"Thank God!" said Mr. Brownlow. "This is great happiness to me; great happiness! But why not have brought him?"
"He is waiting in a coach at the door," replied Rose.
"At this door!" cried Mr. Brownlow. With which he hurried down the stairs, without another word, and came back with Oliver. Then Mrs. Bedwin was sent for. "God be good to me!" she cried, embracing him; "it is my innocent boy! He would come back—I knew he would! How well he looks, and how like a gentleman's son he is dressed again! Where have you been, this long, long while?"
Running on thus,—now holding Oliver from her, now clasping him to her and passing her fingers through his hair, the good soul laughed and wept upon his neck by turns.
Leaving Oliver with her, Mr. Brownlow led Rose into another room, by her request, and she narrated her interview with Nancy, which occasioned Mr. Brownlow no small amount of perplexity and surprise. After a long consultation they decided to take Mrs. Maylie and Dr. Losberne into their confidence, also Mr. Grimwig, thus forming a committee for the purpose of guarding the young lad from further entanglement in the plots of villains.
Through Nancy, with whom Rose had another interview, the man Monks was tracked, and finally captured by Mr. Brownlow, who to his sorrow, found that the villain was the erring son of his oldest friend, and his name of Monks only an assumed one. Facing him in a room of his own house, to which Monks had been brought,—Mr. Brownlow charged the man with one crime after another.
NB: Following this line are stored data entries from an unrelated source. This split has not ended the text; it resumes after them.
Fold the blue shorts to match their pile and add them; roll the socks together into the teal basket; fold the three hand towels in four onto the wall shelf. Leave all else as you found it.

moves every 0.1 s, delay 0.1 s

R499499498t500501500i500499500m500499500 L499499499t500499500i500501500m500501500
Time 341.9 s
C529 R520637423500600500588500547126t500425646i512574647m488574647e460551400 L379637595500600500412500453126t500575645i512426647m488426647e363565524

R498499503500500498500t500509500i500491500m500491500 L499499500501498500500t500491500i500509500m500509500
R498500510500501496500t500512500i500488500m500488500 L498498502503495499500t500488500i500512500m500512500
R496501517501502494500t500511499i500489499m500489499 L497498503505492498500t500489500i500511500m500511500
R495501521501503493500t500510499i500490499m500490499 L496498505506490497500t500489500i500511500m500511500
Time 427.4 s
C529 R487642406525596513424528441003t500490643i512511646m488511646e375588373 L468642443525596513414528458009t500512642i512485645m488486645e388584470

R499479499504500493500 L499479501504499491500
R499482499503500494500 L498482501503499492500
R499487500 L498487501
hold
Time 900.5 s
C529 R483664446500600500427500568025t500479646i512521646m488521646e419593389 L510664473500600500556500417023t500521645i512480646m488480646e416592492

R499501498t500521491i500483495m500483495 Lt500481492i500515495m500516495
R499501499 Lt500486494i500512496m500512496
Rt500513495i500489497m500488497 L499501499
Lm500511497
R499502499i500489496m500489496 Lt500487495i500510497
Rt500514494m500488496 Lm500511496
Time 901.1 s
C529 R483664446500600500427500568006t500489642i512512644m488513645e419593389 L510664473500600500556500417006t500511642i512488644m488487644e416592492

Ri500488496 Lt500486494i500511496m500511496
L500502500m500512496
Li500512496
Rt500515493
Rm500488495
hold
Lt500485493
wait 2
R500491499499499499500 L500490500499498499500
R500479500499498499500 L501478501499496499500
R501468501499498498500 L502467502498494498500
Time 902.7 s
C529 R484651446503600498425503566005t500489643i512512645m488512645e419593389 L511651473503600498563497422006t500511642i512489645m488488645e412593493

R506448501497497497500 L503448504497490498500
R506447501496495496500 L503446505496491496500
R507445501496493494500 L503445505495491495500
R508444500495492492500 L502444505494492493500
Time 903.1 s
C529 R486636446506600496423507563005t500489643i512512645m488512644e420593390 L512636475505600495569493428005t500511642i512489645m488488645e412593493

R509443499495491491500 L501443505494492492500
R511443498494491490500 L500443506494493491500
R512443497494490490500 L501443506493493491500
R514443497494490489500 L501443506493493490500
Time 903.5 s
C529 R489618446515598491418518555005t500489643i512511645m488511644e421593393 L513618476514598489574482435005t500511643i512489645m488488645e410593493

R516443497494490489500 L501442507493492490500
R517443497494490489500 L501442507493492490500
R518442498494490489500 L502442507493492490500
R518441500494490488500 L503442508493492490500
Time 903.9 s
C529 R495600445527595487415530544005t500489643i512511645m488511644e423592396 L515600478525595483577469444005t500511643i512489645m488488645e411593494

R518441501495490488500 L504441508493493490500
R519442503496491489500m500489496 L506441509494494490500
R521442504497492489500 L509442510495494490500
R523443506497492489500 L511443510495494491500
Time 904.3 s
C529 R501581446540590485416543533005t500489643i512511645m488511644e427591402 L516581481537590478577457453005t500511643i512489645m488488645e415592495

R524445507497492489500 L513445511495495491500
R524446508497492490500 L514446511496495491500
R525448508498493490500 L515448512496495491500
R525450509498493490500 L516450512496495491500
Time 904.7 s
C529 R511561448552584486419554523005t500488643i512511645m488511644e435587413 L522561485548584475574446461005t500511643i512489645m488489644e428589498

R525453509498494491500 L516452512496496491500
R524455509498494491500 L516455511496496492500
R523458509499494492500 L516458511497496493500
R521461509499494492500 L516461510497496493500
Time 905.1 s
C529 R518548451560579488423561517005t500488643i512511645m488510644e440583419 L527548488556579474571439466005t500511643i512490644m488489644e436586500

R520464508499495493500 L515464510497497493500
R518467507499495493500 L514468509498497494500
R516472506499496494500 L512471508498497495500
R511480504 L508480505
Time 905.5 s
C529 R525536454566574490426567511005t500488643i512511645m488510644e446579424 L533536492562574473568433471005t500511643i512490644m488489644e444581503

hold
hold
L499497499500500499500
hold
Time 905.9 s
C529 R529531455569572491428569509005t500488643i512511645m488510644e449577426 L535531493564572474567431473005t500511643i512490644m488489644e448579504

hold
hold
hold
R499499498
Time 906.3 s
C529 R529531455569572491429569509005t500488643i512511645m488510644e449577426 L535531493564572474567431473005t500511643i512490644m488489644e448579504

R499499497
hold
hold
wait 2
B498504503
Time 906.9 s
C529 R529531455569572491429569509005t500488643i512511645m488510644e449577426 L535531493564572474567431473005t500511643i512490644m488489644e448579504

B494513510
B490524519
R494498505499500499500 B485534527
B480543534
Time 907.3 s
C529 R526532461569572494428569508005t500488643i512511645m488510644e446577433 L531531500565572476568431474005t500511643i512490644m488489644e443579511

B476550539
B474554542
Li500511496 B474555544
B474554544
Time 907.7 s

The father of Monks had two children who were half brothers, Monks and Oliver Twist. The father died suddenly, leaving in Mr. Brownlow's home the portrait of Oliver's mother, which was hanging in the house-keeper's room. The striking likeness between this portrait and Oliver had led Mr. Brownlow to recognise the boy as the child of his dear old friend. Then, just when he had determined to adopt Oliver, the boy had disappeared, and all efforts to find him had proved unavailing. Mr. Brownlow knew that, although the mother and father were dead, the elder brother was alive, and at once commenced a search for him. Now he had discovered him in the man Monks, the friend of thieves and murderers, and by a chance clue he found also that there had been a will, dividing the property between the two brothers. That will had been destroyed, together with all proofs of Oliver's parentage, so that Monks might have the entire property. Fearing discovery, Monks had bargained with Fagin to keep the child a thief or to kill him outright.
This revelation of his crime in all its terrible details, told in clear cutting tones by Mr. Brownlow, while his eyes never left the man's face, overwhelmed the coward Monks. He stood convicted, and confessed his guilt.
Then, because the man was son of his old friend, Mr. Brownlow was merciful.
"Will you set your hand to a statement of truth and facts, and repeat it before witnesses?" he asked.